Will users of digital assets need traditional custody providers?

There are only a handful of banks that currently dominate global custody markets, and as we see an increase in the use of digital stocks and bonds, there is a real possibility that being able to keep up with and real-time asset tracking and / or having the use of multi-signature portfolios could remove the need for custodial services as we know them.

Banks are under increasing pressure to adopt new business practices and offer alternative products and services as financial markets evolve and adopt more technology, both at the institutional and retail level.
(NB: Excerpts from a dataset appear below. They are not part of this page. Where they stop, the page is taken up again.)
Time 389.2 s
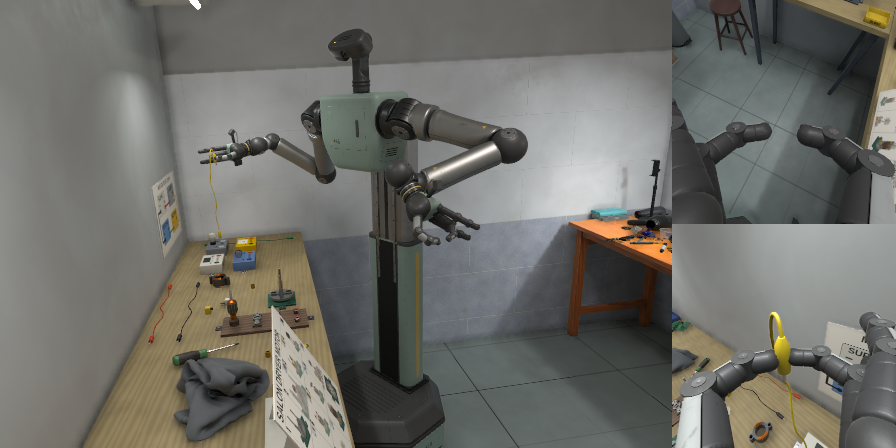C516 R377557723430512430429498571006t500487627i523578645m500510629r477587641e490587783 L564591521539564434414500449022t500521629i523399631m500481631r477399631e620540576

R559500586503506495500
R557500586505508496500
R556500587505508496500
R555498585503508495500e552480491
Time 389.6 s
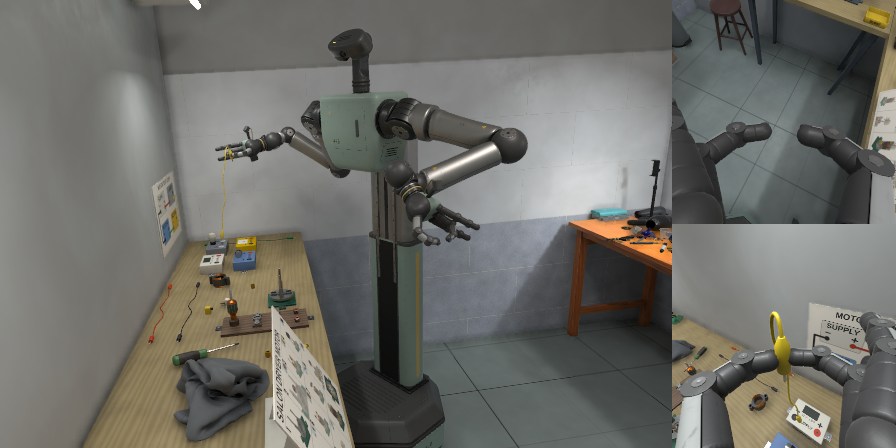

As our lives become more and more digitized, there is an increasing dependence on computing and automated processing, as opposed to many analog paper-based systems that have historically been the backbone of systems and procedures. banking.

For example, there is a growing question about the current need for custodial services which have historically been provided by banks offering to hold assets (such as stocks, bonds and commodities) on behalf of their clients. safe and secure way.

Custodians by assets under custody …

Source: The Asian Banker

Custodian bankers generally do not offer what might be termed traditional banking services – mortgages, checking accounts or loan services, but have focused on offering institutional services, especially for fund managers.

At some level, it’s quite odd that an investor in a fund managed by Blackrock – the world’s largest fund manager with over $ 7.1 trillion in under-managed assets – has to rely on a third party. such as a custodian and not Blackrock for the safety of its funds. .

Financial services regulators, such as the SEC in the US or the FCA in the UK, insist that Blackrock must use an external, independent custodian to actually own the assets – the stocks or bonds of a fund. , for example. This adds to the costs of the fund to the investor as well as an additional level of complexity and the requirement for more records to be verified and monitored, as well as the inevitable queries and delays in processing. data reconciliation.

At the time, the requirement for such a system was developed when asset managers were required to physically process paper assets and it was extremely difficult to know for sure who actually had physical possession of them. a share or bond certificate.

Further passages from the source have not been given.